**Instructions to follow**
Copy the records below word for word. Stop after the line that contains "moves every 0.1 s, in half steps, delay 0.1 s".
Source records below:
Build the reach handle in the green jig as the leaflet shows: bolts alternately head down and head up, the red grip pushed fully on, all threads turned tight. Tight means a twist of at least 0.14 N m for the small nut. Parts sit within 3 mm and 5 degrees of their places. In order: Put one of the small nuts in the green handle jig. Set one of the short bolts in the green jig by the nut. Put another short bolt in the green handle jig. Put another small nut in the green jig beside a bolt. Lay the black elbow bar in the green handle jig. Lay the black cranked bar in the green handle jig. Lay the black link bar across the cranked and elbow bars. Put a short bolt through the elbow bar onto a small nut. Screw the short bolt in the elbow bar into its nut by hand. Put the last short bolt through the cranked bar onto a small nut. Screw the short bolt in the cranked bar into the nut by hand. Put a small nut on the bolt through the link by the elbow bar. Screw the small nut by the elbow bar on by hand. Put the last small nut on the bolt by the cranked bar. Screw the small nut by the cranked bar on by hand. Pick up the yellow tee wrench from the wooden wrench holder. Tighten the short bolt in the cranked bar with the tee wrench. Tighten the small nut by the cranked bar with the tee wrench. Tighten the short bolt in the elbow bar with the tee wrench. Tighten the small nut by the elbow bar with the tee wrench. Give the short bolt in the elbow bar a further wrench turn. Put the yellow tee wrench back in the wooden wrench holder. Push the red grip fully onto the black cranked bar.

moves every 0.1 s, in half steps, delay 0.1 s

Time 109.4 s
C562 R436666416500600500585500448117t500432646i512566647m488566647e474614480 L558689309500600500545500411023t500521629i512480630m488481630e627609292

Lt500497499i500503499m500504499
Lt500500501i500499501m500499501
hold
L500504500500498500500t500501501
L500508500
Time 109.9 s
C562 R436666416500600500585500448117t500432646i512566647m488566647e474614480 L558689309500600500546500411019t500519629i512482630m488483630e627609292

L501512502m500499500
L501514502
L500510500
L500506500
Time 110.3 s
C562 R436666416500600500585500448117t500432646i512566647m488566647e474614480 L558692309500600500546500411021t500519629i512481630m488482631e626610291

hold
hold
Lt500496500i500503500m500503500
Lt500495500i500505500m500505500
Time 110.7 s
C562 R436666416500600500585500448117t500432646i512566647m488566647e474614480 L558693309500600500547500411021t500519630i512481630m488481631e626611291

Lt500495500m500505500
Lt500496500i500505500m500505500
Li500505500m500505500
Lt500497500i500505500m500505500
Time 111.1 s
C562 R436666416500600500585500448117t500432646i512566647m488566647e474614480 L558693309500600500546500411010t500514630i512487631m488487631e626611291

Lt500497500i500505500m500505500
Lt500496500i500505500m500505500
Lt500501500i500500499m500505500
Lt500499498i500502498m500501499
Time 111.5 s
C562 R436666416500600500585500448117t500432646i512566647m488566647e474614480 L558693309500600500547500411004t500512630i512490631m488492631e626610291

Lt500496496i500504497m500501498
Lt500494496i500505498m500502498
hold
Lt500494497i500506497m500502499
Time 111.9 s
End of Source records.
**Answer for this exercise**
Build the reach handle in the green jig as the leaflet shows: bolts alternately head down and head up, the red grip pushed fully on, all threads turned tight. Tight means a twist of at least 0.14 N m for the small nut. Parts sit within 3 mm and 5 degrees of their places. In order: Put one of the small nuts in the green handle jig. Set one of the short bolts in the green jig by the nut. Put another short bolt in the green handle jig. Put another small nut in the green jig beside a bolt. Lay the black elbow bar in the green handle jig. Lay the black cranked bar in the green handle jig. Lay the black link bar across the cranked and elbow bars. Put a short bolt through the elbow bar onto a small nut. Screw the short bolt in the elbow bar into its nut by hand. Put the last short bolt through the cranked bar onto a small nut. Screw the short bolt in the cranked bar into the nut by hand. Put a small nut on the bolt through the link by the elbow bar. Screw the small nut by the elbow bar on by hand. Put the last small nut on the bolt by the cranked bar. Screw the small nut by the cranked bar on by hand. Pick up the yellow tee wrench from the wooden wrench holder. Tighten the short bolt in the cranked bar with the tee wrench. Tighten the small nut by the cranked bar with the tee wrench. Tighten the short bolt in the elbow bar with the tee wrench. Tighten the small nut by the elbow bar with the tee wrench. Give the short bolt in the elbow bar a further wrench turn. Put the yellow tee wrench back in the wooden wrench holder. Push the red grip fully onto the black cranked bar.

moves every 0.1 s, in half steps, delay 0.1 s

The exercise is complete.